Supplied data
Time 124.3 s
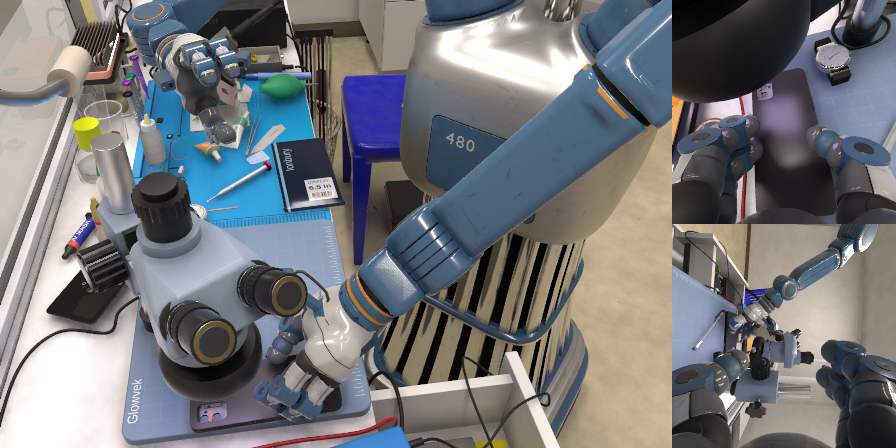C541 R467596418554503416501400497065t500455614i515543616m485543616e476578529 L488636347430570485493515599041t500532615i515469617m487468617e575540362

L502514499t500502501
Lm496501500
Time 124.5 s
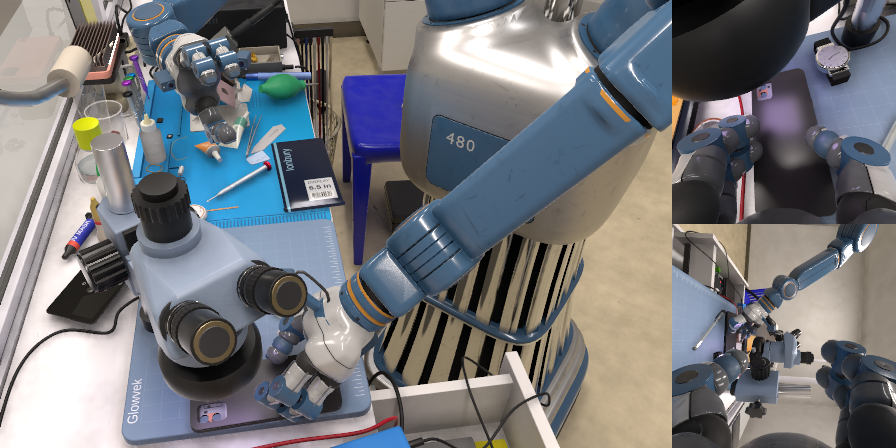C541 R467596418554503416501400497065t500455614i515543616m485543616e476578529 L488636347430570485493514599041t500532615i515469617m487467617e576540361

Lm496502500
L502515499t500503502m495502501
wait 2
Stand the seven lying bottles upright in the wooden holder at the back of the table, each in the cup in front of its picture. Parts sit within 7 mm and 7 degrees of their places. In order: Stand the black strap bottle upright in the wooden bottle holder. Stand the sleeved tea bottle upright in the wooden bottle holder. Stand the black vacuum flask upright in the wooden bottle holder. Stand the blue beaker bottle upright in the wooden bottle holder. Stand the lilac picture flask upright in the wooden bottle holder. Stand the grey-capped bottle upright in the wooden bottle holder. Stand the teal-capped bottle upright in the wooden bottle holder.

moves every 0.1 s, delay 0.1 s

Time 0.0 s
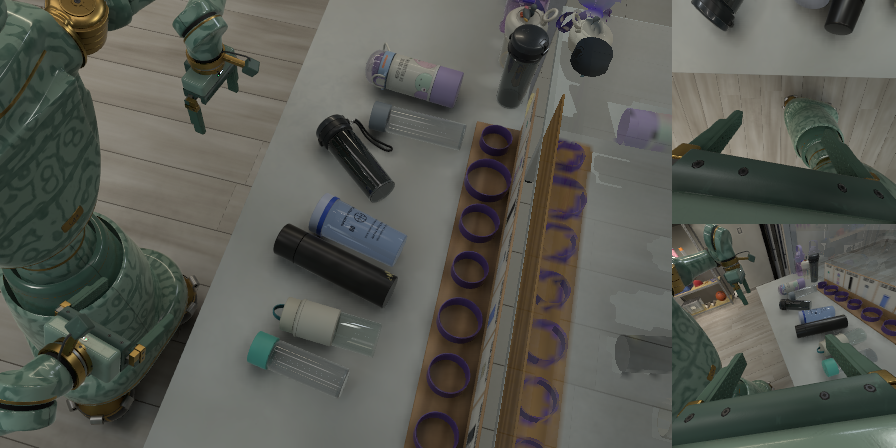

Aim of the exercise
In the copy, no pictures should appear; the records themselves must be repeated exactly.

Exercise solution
Time 124.3 s
C541 R467596418554503416501400497065t500455614i515543616m485543616e476578529 L488636347430570485493515599041t500532615i515469617m487468617e575540362

L502514499t500502501
Lm496501500
Time 124.5 s
C541 R467596418554503416501400497065t500455614i515543616m485543616e476578529 L488636347430570485493514599041t500532615i515469617m487467617e576540361

Lm496502500
L502515499t500503502m495502501
wait 2
Stand the seven lying bottles upright in the wooden holder at the back of the table, each in the cup in front of its picture. Parts sit within 7 mm and 7 degrees of their places. In order: Stand the black strap bottle upright in the wooden bottle holder. Stand the sleeved tea bottle upright in the wooden bottle holder. Stand the black vacuum flask upright in the wooden bottle holder. Stand the blue beaker bottle upright in the wooden bottle holder. Stand the lilac picture flask upright in the wooden bottle holder. Stand the grey-capped bottle upright in the wooden bottle holder. Stand the teal-capped bottle upright in the wooden bottle holder.

moves every 0.1 s, delay 0.1 s

Time 0.0 s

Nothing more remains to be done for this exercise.